The tagging is by no means perfect - there are a lot of tags with only one article. I’m thinking about feeding the tags back into ChatGPT to consolidate them. That could be an interesting experiment. Maybe even feed all the summaries and the tags back in and ask it to retag everything. We’ll have to see if it will fit within the token limit.
Related Articles
This is even more fun. We’ve now got a nice short summary for each article. We can generate an embedding for this summary. This basically turns the text into a vector in a high dimensional space. For each article we can do a cosine similarity between the embedding of the current article and all the other articles. We can then threshold this score and show the top 5 related articles. There should be a related article section at the bottom of this post.
We could get more clever and take the contents of each post and generate embeddings for small sections and then match up them, but using the summary seems to work pretty well for my needs.
The embeddings generated by OpenAI are pretty large, but we can do some very cool visualisation using the results. Here’s a dendo-gram of all the posts on my blog. You can see some definite clusters of posts.
Images - Coming Soon
The images are also an annoyance. For more recent posts (particularly ones where I’ve create a corresponding video) I’ve simply used the YouTube thumbnail. For older posts I’m just using the standard site header image - this means that as you go back in time the images get more and more boring.
AI generated images in blog posts is a bit of a controversial subject. People either love them or hate them.
Unfortunately, at present, there’s no API for Midjourney and my attempts with DALLE-2 were pretty appalling. However there are some good ways to get decent prompts from ChatGPT with a bit of prompt engineering.
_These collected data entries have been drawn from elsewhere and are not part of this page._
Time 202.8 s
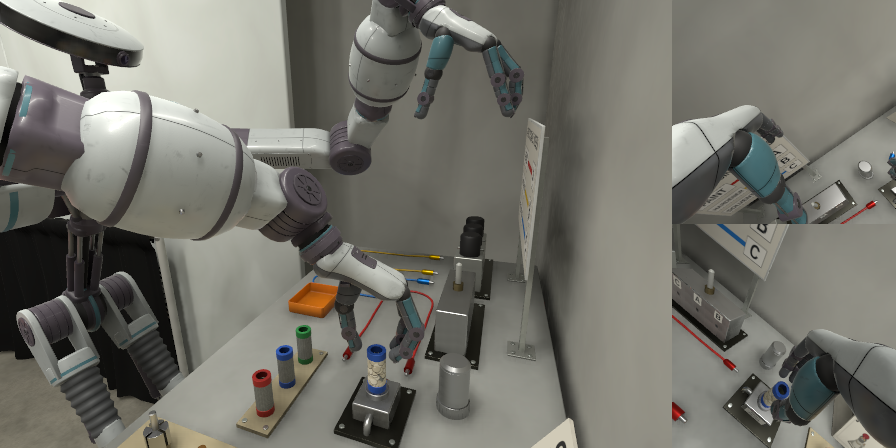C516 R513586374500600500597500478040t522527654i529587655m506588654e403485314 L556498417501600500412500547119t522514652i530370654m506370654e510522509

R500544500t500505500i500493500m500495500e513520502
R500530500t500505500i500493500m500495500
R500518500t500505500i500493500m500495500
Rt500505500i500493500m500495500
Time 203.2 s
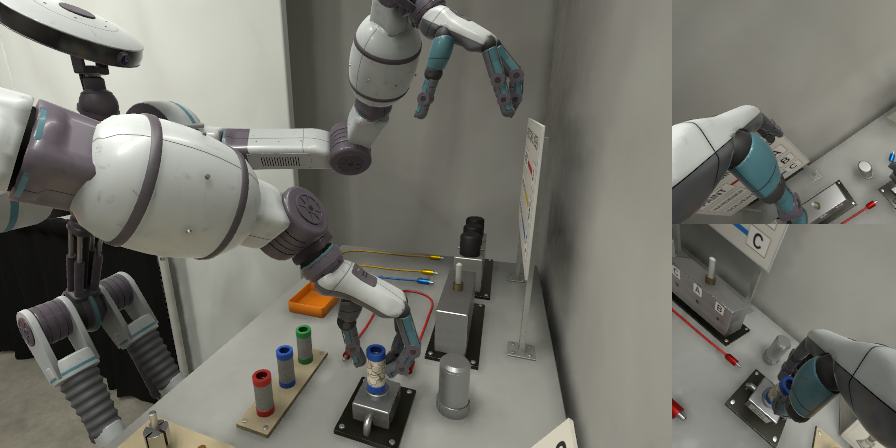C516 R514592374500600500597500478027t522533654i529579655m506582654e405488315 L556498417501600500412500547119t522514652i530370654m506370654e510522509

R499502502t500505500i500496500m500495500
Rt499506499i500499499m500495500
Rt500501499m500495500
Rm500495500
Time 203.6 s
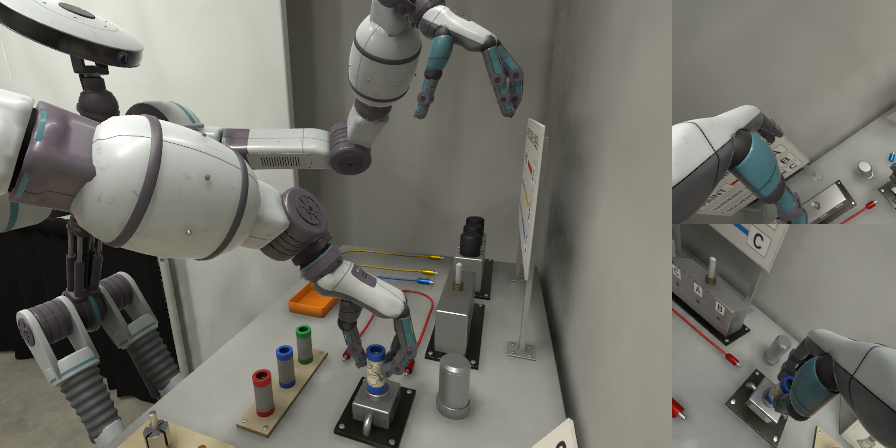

Here’s the prompt I’m using - I’ve not played around to much to improve it and just grabbed some examples of “good” Midjourney prompts from the web.
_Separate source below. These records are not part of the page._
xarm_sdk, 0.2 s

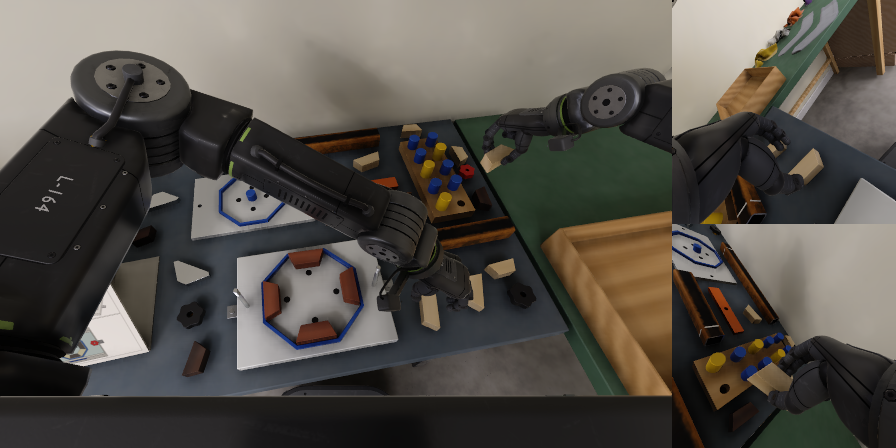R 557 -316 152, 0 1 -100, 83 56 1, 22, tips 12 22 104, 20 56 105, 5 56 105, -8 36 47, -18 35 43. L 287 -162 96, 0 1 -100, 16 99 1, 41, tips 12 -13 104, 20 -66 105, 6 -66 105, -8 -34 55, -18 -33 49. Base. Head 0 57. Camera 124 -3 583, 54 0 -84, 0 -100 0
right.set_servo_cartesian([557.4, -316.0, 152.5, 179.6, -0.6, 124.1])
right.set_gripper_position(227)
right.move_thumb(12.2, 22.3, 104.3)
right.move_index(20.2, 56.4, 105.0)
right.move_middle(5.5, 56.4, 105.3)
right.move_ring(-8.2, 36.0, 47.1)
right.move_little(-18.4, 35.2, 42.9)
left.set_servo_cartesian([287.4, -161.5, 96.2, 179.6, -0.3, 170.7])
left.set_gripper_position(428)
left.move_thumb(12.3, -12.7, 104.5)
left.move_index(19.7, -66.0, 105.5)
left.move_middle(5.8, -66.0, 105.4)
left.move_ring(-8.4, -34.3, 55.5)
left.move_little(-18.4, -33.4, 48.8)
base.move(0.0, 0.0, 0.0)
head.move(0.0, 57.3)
Create a prompt that can be fed into an AI image generator for the following blog post.
Some example of good prompts:
Exploded [subject] by Nychos
[Subject] as [subject]
[Intangible subject or concept]
[Subject], symmetrical, flat icon design
[Any emoji or combination of emojis]
Knolling [subject or scene]
16-bit [subject or scene]
[Subject or scene] made out of [material]
---
SUMMARY GOES HERE
---
We got some pretty interesting results.
Here’s the prompt for the Hue Hacking Post: “Philips Hue Color light bulb disassembled and hacked, showcasing internal components”
Which gave this nice set of images from Midjourney:
I was also realy impressed with the results for the ChatGPT Home Automation Post: Raspberry Pi controlling home automation with lights using ChatGPT, illustrated in a 16-bit technology scene”
It would be interesting to try and wire things up so that each image was turned back into text and then another model was asked to pick the most appropriate image for the post. Further work for another day!